The 2011 Greek documentary Debtocracy effectively dispels the media myths about lazy Greek workers and and scofflaw Greek taxpayers being responsible for Greece’s present economic crisis.

The film begins with an overview of what its filmmakers (and I) feel has been a basic goal of both globalization and the creation of a single European currency – namely “labor discipline” and the suppression of wages in heavily unionized countries.

They show how sweeping deregulation in the industrialized world in the 1980s allowed manufacturers to eliminate unions by shutting plants down and reopening them as sweatshops in the third world. The subsequent creation of the Euro as a single currency allowed the central European countries (Germany and France) to use the mechanism of debt to weaken strong unions in peripheral Eurozone countries like Greece, Spain and Italy.

Thanks to relatively weak unions following reunification, Germany imposed a virtual ten year wage freeze. While workers suffered, German companies and banks racked up immense profits and stacks of cash, which they loaned to “peripheral” countries to finance big corporate tax cuts.
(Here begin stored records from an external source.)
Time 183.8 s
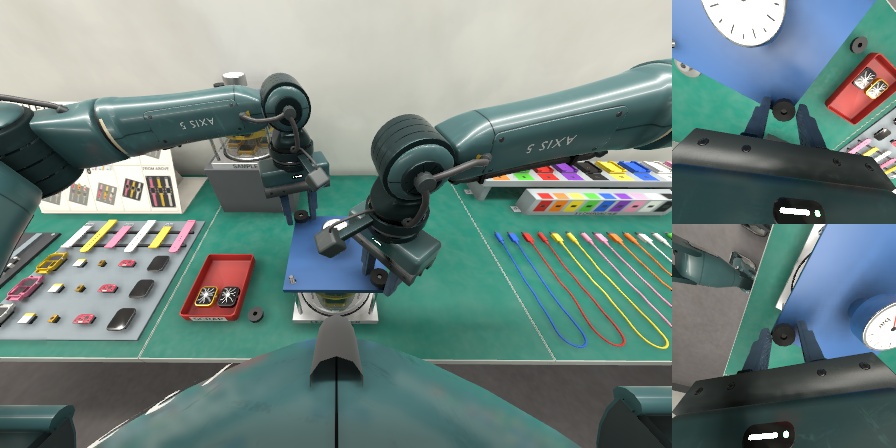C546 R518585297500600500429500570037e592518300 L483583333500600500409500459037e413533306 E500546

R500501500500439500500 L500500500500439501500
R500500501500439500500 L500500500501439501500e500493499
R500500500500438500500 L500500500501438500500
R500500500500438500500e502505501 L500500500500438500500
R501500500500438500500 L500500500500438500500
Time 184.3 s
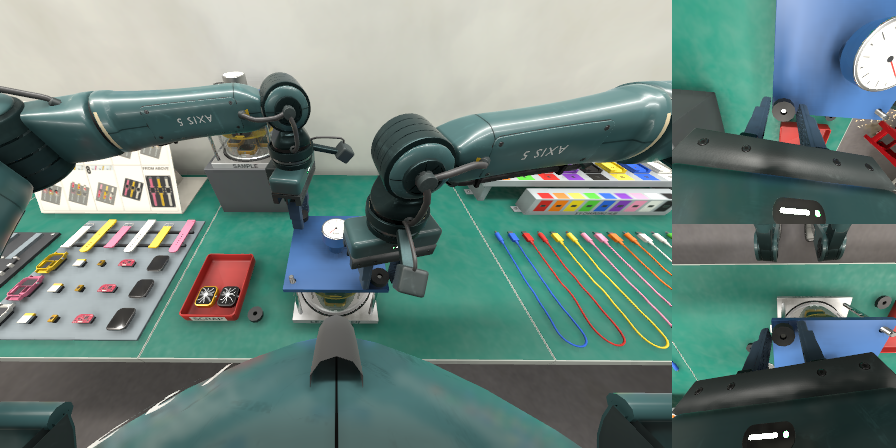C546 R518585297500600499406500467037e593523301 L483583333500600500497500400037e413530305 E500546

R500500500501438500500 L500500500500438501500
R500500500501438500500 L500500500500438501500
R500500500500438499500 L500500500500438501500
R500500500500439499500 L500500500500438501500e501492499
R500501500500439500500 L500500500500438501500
The bulk of the film focuses on the concept of “odious” debt and whether the Greek people should be forced to repay fraudulent loans from which they received no direct benefit. As Debtocracy poignantly depicts, Athens and other Greek cities are experiencing a third world humanitarian crisis, with massive homelessness, hunger and untreated illness.

Odious Debt: An American Invention

Odious debt was a principle invented by the US in the early 20th century to avoid repaying Spain’s war debt after the US took possession of Cuba following the Spanish-American War. George Bush invoked it following the US occupation of Iraq. His goal was to avoid repayment of Sadam Hussein’s debts to China, France, Germany and Russia. Since then approximately a dozen countries – most notably Argentina, Ecuador and Iceland – have repudiated so-called “illegitimate” debt incurred by deposed leaders.
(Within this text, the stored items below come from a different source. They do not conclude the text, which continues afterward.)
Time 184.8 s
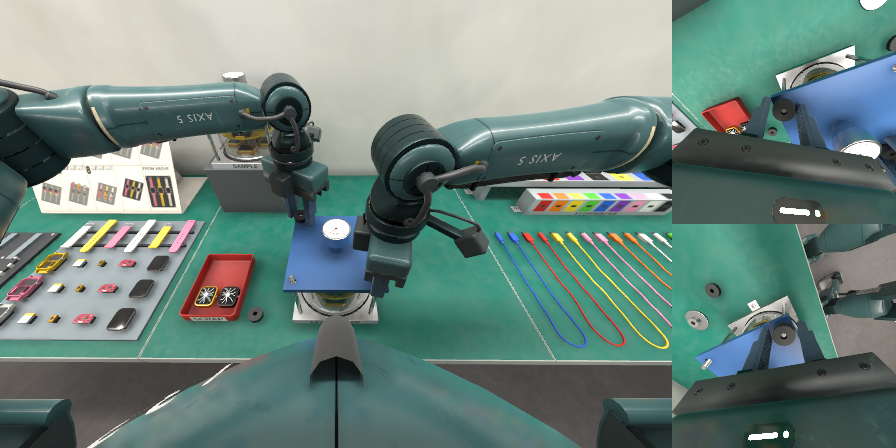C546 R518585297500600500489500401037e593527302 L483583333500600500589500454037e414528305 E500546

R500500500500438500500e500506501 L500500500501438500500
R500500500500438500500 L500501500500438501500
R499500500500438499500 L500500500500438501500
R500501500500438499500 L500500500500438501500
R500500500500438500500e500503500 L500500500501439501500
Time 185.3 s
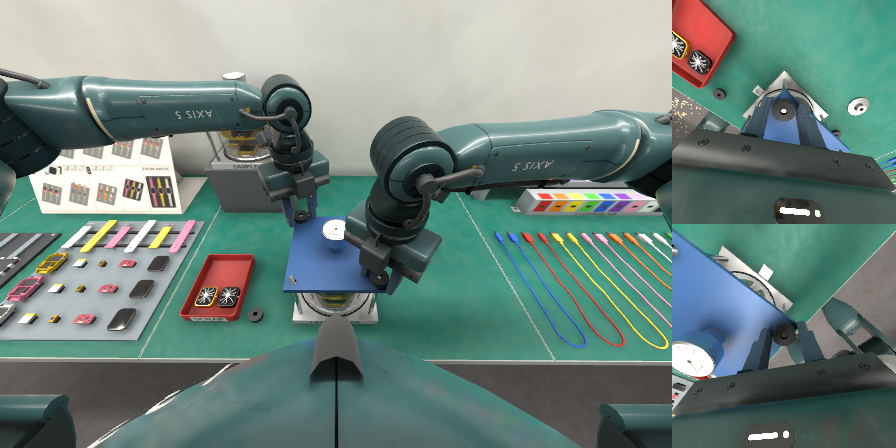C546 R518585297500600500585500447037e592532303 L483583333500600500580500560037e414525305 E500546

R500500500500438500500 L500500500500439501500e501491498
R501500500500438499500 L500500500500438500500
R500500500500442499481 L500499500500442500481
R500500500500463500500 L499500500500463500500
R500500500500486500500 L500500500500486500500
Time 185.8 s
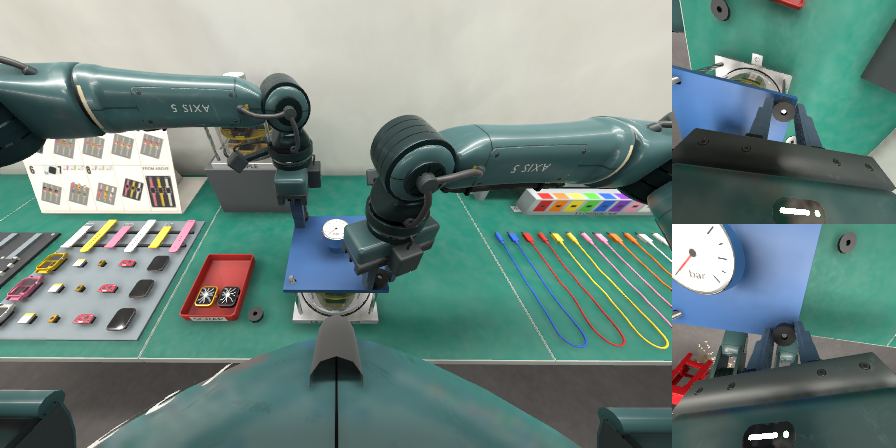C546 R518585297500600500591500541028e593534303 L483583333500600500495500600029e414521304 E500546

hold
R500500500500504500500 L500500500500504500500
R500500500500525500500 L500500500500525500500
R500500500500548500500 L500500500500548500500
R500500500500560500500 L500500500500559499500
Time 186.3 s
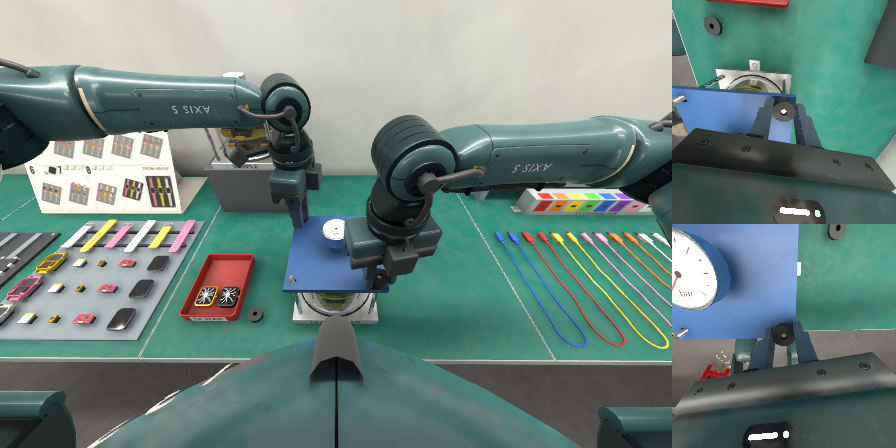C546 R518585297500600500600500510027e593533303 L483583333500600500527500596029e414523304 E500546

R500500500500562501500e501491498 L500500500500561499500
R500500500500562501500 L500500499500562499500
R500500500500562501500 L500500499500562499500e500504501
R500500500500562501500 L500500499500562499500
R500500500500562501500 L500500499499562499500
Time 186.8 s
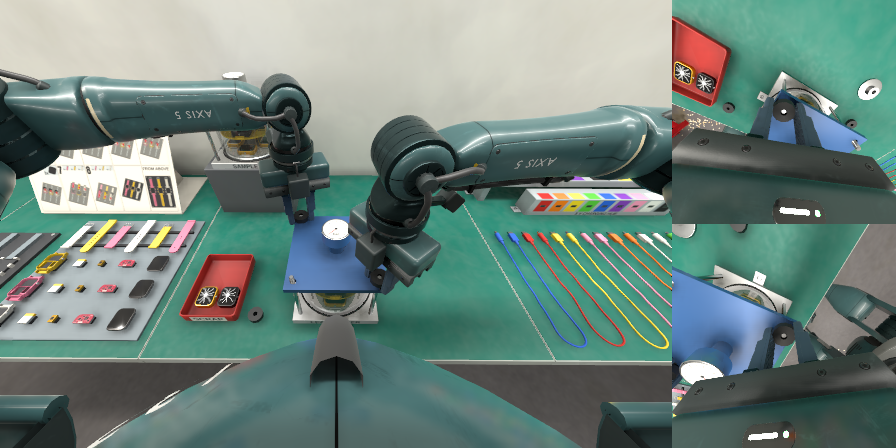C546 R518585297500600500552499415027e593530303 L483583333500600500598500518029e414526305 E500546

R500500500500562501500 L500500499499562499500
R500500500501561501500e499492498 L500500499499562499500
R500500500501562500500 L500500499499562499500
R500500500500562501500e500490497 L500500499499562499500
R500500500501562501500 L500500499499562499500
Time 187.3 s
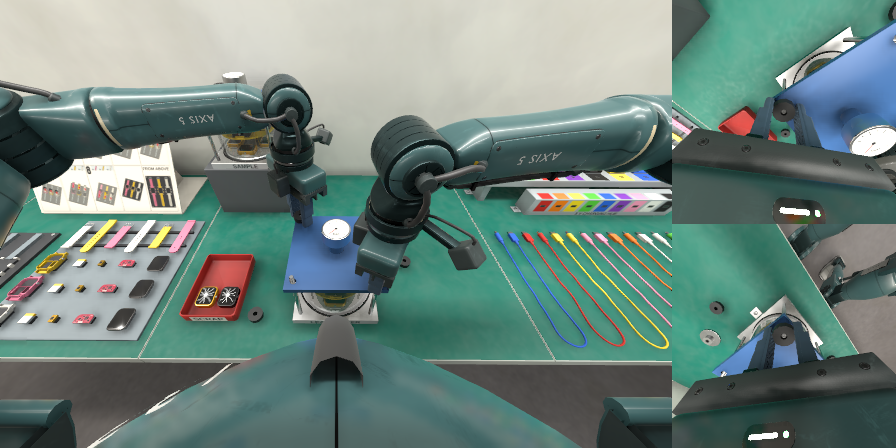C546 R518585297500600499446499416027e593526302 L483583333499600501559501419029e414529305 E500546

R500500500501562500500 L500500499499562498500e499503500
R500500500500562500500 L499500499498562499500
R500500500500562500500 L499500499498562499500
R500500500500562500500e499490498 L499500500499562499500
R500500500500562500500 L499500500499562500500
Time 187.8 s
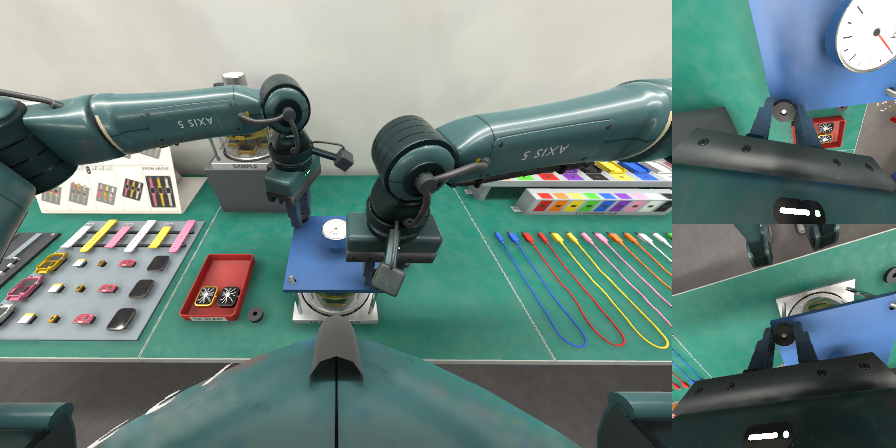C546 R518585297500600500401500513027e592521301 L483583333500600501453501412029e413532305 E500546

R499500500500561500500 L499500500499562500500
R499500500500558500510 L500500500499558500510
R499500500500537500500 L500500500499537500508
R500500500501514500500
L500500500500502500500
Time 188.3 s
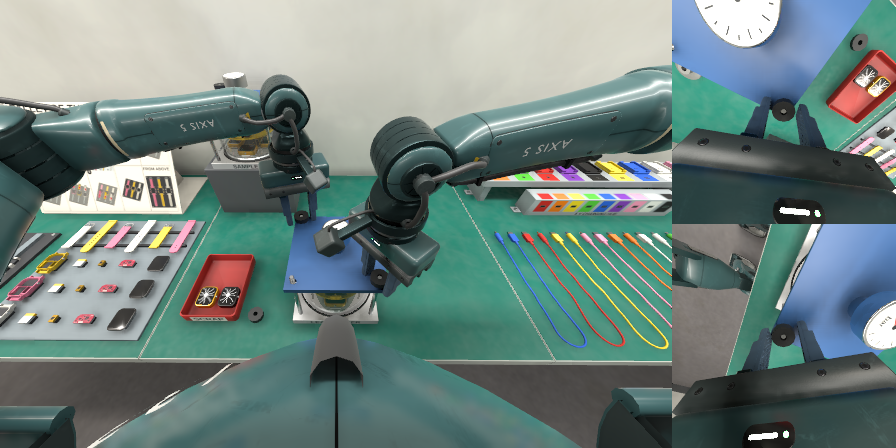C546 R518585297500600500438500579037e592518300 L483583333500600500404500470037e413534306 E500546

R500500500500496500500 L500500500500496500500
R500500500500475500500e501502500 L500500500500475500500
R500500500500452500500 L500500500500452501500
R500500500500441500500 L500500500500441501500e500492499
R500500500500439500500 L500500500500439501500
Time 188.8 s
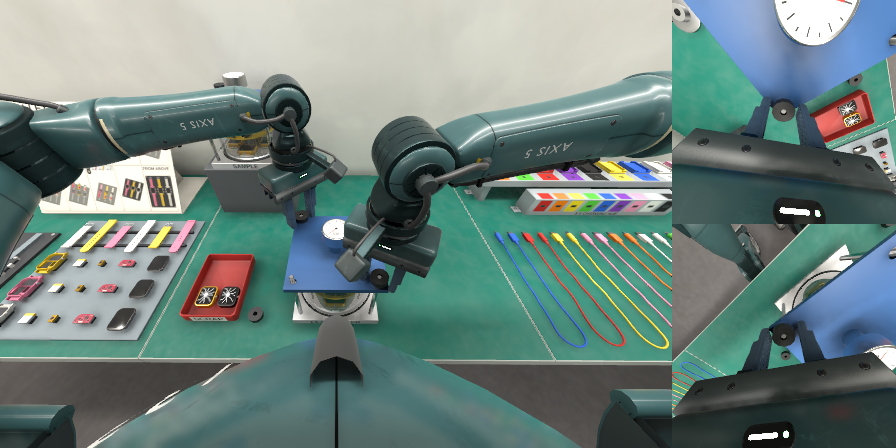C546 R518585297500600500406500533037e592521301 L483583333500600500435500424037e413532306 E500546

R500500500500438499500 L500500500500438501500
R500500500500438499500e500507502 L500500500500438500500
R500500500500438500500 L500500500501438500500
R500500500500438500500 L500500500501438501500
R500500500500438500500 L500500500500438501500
The film focuses mainly Argentina’s and Ecuador’s default on their foreign debt. In 2001 the structural adjustments the IMF forced on Argentina bankrupted the country. A popular uprising forced the Argentine president to flee (in a helicopter), and the new government declared the IMF debt illegal and unconstitutional.

When Ecuador experienced a similar economic crisis and uprising in 2007, they, too, sent their president packing in a helicopter. In 2008, their new president Rafael Correa appointed a Debt Audit Commission to study the strong arm tactics (some of which John Perkins describes in Confessions of an Economic Hit Man) that caused Ecuador to borrow billions of dollars to pay for US-built infrastructure that only benefited Ecuador’s wealthy elite. Correa’s Debt Audit Commission ascertained that only 30% of their external debt was legitimately incurred.
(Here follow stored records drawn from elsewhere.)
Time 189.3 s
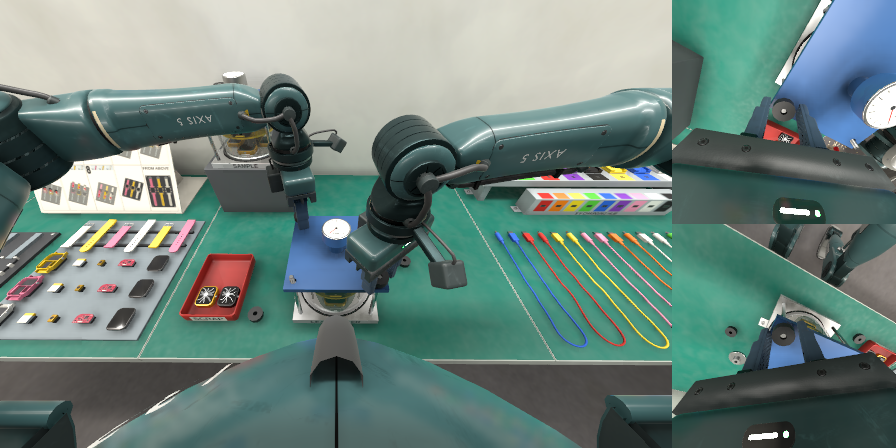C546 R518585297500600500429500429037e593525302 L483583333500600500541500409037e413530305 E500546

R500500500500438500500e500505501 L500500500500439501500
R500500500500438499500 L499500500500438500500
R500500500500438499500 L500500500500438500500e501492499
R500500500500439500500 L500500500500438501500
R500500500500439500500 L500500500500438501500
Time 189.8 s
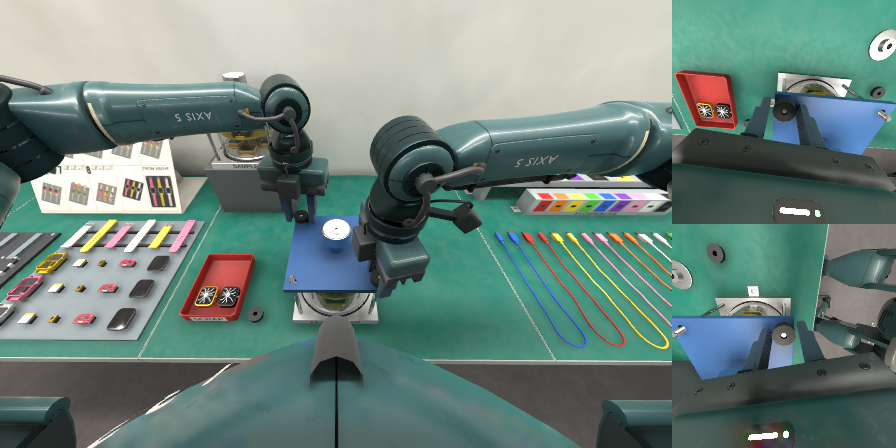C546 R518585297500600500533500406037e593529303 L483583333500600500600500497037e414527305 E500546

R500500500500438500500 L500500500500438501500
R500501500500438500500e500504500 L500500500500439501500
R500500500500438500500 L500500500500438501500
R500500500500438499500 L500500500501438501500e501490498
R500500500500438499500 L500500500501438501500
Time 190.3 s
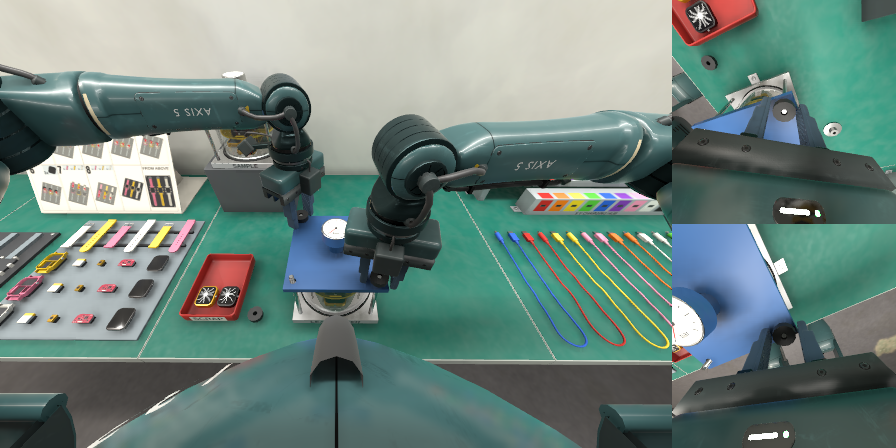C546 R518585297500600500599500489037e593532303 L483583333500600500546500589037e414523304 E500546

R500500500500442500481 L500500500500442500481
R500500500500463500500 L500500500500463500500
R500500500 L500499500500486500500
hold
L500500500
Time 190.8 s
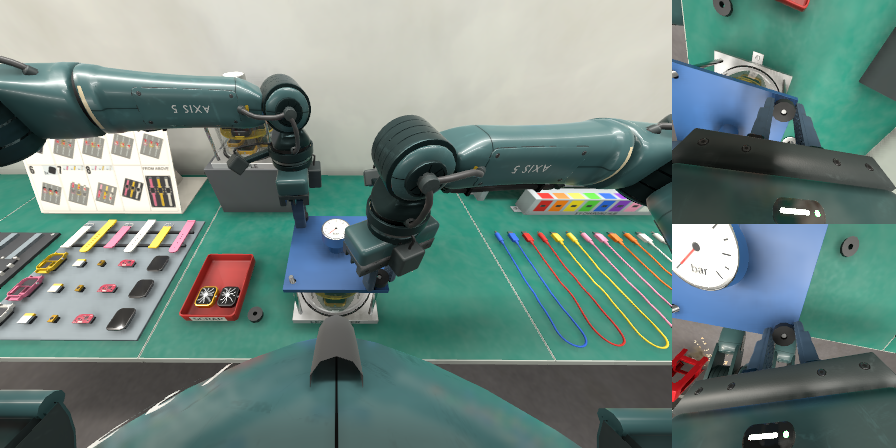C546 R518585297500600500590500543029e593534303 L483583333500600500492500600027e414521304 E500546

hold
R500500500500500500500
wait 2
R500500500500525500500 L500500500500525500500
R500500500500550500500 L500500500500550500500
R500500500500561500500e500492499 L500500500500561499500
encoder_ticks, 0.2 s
CADTM’s Call for a Greek Debt Audit Commission

Iric Toussaint, a French economist who participated in the Ecuadorian Debt Audit Commission, believes a major proportion of Greek debt may have been fraudulently incurred. The following evidence supports this view:

  • Nearly one billion euros of debt resulted from a risky swap (of yen and dollars for euros) Goldman Sachs persuaded Greece to make in 2001. The transaction netted Goldman Sachs $600 million in profit (see Secret Greek loan).
  • Major German and French loans were issued on condition that the Greek government incur further indebtedness to purchase hundreds of millions of euros of German and French armaments.
  • Billions of dollars of Greek debt resulted from major cost overruns on the 2004 Greek Olympics (which cost twice as much as the Sydney Olympics in 2000). These have never been explained nor investigated.
  • In 2010 a former Goldman Sachs official was hired to manage the Greek public debt authority, with the result that the entire 2010 rescue package (103 million euros) was used to bail out Greek banks.

The film also discusses the March 2011 call by the Committee for the Abolition of Third World Debt (CADTM) to create an audit commission to examine Greek public debt. It ends with the ominous sound of a helicopter, eerily foreshadowing the forced resignation of Greek prime minister George Papandreou last November, when CNN advised him to get a helicopter to save himself from angry protestors (see Fall of Papandreou).